The new owner of Plaza Foods in Rancho Murieta is using the 26-year-old supermarket as a springboard to expand her online sales of groceries.
“I spent 15 years in high tech, so dot-com was a natural migration for me,” said Lewallen, who had worked as a finance manager for a technology company.
For logistical reasons, Lewallen and her husband, Paul Emmerich, looked for a place in the center of the country to open a warehouse. They chose Tyler, Texas, and moved there. They had just begun to expand into shipping general groceries when Emmerich died in 2011.
“I decided with the recession and everything, people were going to look for cost-effective means to shop,” Lewallen said. “So we included groceries. Ironically, the grocery orders are more now than the gourmet, and it will continue to grow.”
Emmerich’s death caused Lewallen to take stock of her life and business, and she decided to return to an area where she had a network of friends and business associates. She began to look for a business that would dovetail nicely with her online gourmet foods business, and she found it at Murieta Plaza Foods. She can retail the gourmet foods that were so popular with her local customers at the brick-and-mortar store, and the store’s inventory can be shipped to online customers.
Plaza Foods wasn’t up for sale when Lewallen approached the Sextons, but the family had been thinking of looking for an exit strategy. The store’s founders are in their 70s, and 48-year old Darin and 50-year-old Michelle were ready to try new things after 36 years at what they call the “College of Bob.” Their profitable store was attractive to Lewallen because of its 36 well-trained staff members and about 750 sales a day.
The Sextons say their success came from listening to customers and making many of the adjustments that were recommended. Lewallen said she’ll do the same, and she’ll add things that were a hit with customers at Sheldon Farms.
Passing the test
A change in the GED test put the staff and volunteers at Sacramento Food Bank & Family Services through their paces as 2013 came to a close. On Jan. 2, the GED Testing Service unveiled a new exam that creators say will measure whether applicants are prepared not only for college but also for a career in today’s job market.
“We’ve known of this change for a while,” said Genevieve Deignan, the food bank’s programs director. “They started talking about it like two years ago, so anyone who had previously passed a section from the current version needed to pass all five by the end of (last) year, or they needed to start from scratch with the new test version. We pumped out a lot of students in the past four months.”
For students who weren’t quite ready, Deignan, her six adult education staff and roughly 65 volunteers took them aside and told them to wait until 2014 to begin the testing. Besides the GED classes, the food bank’s adult education programs also offer classes in English as a second language and computer skills. In 2012, classrooms in Oak Park and North Sacramento served 2,318 individuals. Deignan saw a huge surge in demand that year that she attributes to people wanting to get in before the new GED test and greater access to computers at the new Education and Technology Center at 3333 Third Ave.

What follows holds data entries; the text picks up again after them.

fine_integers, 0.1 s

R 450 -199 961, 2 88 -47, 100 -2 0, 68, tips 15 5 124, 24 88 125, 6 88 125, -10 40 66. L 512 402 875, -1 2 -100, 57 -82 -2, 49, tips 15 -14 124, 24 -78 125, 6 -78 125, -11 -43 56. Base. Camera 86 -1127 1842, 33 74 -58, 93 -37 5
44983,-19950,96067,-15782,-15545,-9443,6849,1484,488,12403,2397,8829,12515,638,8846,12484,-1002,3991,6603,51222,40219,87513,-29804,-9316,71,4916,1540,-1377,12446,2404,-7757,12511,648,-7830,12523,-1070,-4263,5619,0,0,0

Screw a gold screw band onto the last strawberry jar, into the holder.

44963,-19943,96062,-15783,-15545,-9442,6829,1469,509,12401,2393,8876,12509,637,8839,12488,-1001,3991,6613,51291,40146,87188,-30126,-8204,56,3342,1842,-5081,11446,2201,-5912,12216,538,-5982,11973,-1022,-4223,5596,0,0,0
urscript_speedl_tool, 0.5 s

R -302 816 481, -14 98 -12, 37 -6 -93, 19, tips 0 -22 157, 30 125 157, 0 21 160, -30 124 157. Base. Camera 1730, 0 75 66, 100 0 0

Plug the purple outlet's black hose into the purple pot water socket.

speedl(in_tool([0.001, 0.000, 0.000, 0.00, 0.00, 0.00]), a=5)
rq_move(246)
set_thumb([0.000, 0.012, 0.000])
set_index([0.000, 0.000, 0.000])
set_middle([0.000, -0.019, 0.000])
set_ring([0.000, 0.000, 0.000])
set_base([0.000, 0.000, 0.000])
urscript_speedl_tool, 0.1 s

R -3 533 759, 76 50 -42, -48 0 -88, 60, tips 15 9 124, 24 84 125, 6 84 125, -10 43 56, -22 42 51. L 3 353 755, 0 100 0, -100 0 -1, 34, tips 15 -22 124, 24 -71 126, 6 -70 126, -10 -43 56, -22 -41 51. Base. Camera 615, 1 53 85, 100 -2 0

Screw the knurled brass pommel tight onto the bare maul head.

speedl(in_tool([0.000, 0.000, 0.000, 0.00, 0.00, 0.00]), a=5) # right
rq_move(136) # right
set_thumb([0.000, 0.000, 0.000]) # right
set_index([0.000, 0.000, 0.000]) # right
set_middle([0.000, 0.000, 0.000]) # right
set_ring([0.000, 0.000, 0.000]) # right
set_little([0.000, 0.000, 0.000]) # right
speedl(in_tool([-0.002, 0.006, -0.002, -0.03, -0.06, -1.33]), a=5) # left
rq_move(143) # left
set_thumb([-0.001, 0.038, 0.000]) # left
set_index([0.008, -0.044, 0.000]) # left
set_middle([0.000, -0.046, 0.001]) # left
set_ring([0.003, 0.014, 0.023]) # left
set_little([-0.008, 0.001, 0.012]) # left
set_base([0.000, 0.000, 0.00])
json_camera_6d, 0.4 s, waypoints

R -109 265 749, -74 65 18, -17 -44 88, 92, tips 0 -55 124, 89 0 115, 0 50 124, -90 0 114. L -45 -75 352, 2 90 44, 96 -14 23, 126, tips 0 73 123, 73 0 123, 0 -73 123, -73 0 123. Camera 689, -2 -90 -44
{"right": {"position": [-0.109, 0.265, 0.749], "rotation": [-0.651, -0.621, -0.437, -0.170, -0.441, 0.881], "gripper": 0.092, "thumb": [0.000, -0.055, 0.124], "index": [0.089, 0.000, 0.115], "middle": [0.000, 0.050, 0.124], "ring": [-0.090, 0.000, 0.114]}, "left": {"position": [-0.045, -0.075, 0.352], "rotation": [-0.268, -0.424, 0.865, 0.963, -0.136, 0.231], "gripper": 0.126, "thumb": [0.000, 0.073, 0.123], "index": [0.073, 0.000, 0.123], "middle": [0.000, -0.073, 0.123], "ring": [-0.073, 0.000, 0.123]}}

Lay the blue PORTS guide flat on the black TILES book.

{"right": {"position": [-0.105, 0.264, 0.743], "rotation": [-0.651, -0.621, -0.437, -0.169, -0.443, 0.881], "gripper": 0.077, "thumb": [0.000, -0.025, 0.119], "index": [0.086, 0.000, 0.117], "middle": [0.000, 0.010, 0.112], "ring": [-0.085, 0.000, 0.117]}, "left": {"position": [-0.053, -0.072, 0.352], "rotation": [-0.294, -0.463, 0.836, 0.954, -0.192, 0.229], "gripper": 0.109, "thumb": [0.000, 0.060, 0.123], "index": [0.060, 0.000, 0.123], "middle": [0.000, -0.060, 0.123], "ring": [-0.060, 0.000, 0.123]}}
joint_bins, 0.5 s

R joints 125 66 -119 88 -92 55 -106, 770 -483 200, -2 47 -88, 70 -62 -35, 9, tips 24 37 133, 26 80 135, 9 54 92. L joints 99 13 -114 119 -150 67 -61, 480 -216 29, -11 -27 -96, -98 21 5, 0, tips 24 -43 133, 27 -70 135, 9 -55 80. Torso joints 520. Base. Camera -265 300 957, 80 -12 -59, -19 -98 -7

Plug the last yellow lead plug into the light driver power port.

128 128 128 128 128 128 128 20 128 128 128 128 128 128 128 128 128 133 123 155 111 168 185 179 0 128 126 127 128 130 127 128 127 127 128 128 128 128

Because of faithful volunteers, the adult education program was able to offer about 49,000 hours of service in 2012 on a budget of just $330,000. That was about 9 percent of the food bank’s overall budget.
Coloring your world
Sacramento residents are seeing the City Hall garage at 10th and I streets in a different light, thanks to the work of Peters Engineering, Otto Construction and Garrahan Electric.
As part of a $1.2 million renovation of the parking structure, the contractors installed lights and programmable controls that allow city staff to bathe the 20-year-old building’s exterior in different hues. For instance, at Christmas, the garage twinkled in shades of red and green.
“The idea was to bring interest to the building,” said Chuck Pasillas of Peters Engineering. “As you know, they have events that happen in the adjacent park, the Cesar Chavez Park, and the colors make it more festive. It’s an area where people gather, and we want the building to have interest, and that was the reason for our approach on the lighting design.”
It isn’t solely for the amusement of visitors, however, Pasillas said, because the city hopes that a more attractive and identifiable look will attract new tenants to the building’s first-floor retail spaces. There’s 13,641 square feet available.
“The city of Sacramento has been largely housing their different groups in that building, in the actual retail space of that building,” Pasillas said, “so there hasn’t been a real need to draw interest to that building until now. They’ve moved out and they want to be able to lease out the retail space.”